2. Genetic fingerprinting
This is also named as DNA fingerprinting or DNA profiling. The researchers isolate DNA from cells such as blood, hair or semen samples. DNA fingerprinting basically compares and analyze certain stretches of DNA that are unique in every person. This helps the crime investigation agencies to have a record of DNA fingerprints of the criminals. Similarly, mitochondrial DNA fingerprinting is also a technique to identify the blood relations to maternal side of a person because the only the maternal mitochondria passes on to next offspring.
3. Diagnostic tests
PCR can detect various infectious diseases before the serological lab tests. For instance, PCR detects the typhoid fever. Moreover, this is helpful to detect any possible infection in donated blood or a person. Here comes the example of tuberculosis. PCR has its application to find out the compatibility of donor and recipient before the organ transplantation.
4. Personalized medicine
This is a new revolution in medicine and therapeutics that drugs for treatment of disease should design according to his/her genome. Depending on the genome of each person, this medicine will be customized and personalized and so will be its dose.

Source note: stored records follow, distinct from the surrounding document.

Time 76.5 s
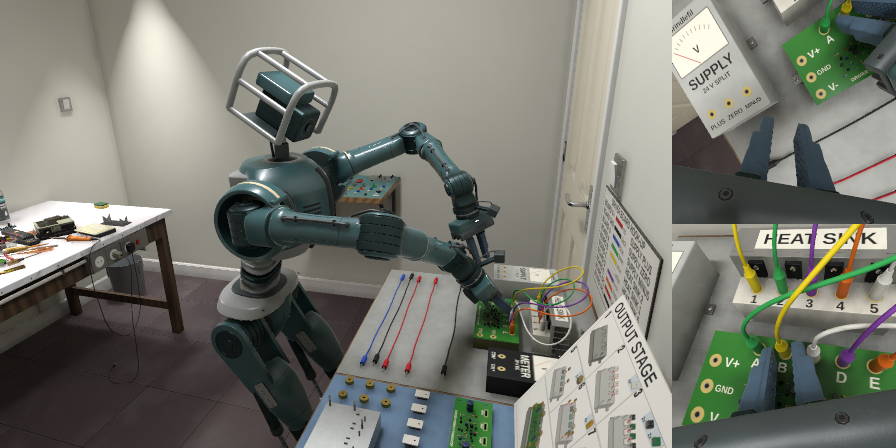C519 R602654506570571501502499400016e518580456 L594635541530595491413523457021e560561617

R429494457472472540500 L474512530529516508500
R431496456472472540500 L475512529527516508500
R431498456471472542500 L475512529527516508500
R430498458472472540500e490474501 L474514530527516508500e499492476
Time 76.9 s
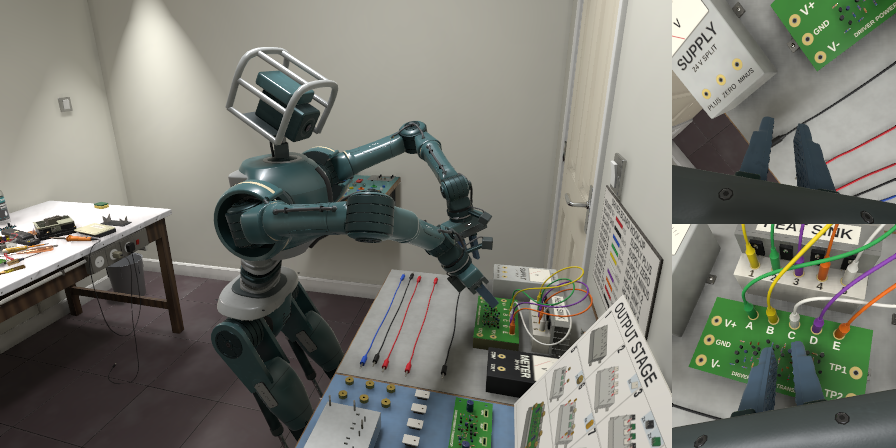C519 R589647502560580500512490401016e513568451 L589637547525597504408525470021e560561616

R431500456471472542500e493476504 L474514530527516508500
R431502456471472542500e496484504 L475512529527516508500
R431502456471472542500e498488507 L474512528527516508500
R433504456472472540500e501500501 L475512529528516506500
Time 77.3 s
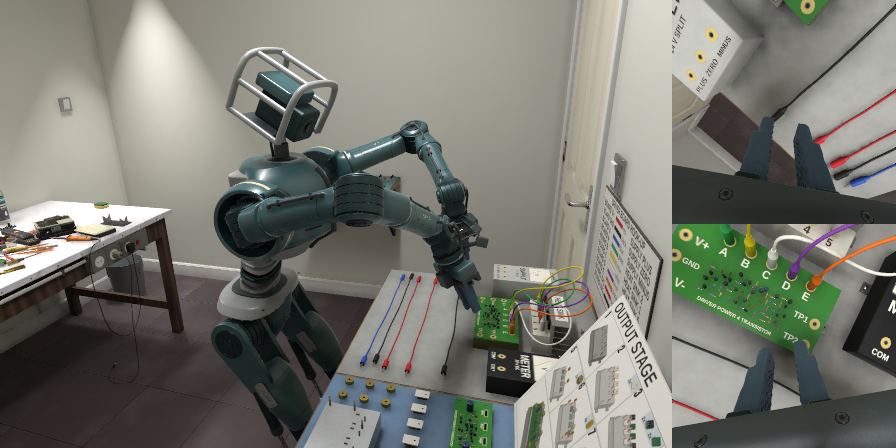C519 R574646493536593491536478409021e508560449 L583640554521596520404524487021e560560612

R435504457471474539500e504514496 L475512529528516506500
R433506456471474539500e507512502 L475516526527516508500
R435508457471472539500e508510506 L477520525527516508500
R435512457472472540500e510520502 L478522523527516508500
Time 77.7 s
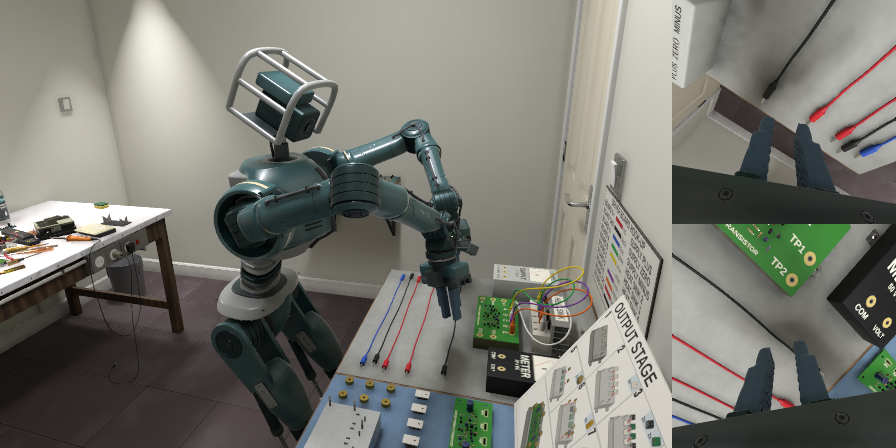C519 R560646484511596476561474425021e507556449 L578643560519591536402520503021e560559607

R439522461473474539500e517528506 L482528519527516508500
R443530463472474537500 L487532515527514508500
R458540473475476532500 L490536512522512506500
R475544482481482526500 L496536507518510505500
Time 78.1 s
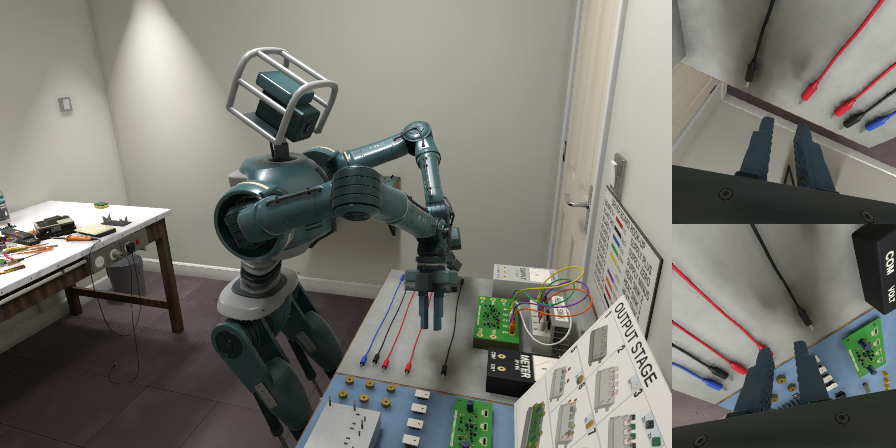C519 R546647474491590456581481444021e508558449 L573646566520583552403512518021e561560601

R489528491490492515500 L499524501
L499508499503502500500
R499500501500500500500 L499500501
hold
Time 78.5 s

5. Detection of environmental pathogens
PCR helps in detection of various pathogenic particles not only in body of organism but also outside of it. Therefore, this can help in detection of pathogenic bacteria or viruses in water supplies.
6. A research tool
The most significant role of PCR is in research and analytics. This amplifies the minor amount of DNA which the researchers may insert into other organism’s genome. For instance, in genetic engineering experiments of E.coli genome, Human Genome Project. This helps is studying the gene expression in relation to various factors and environmental conditions.
This technique is also helpful for archaeological studies. The DNA of dead and extinct organisms is obtained from their fossils and bones and is amplified with the help of PCR for further studies and analysis.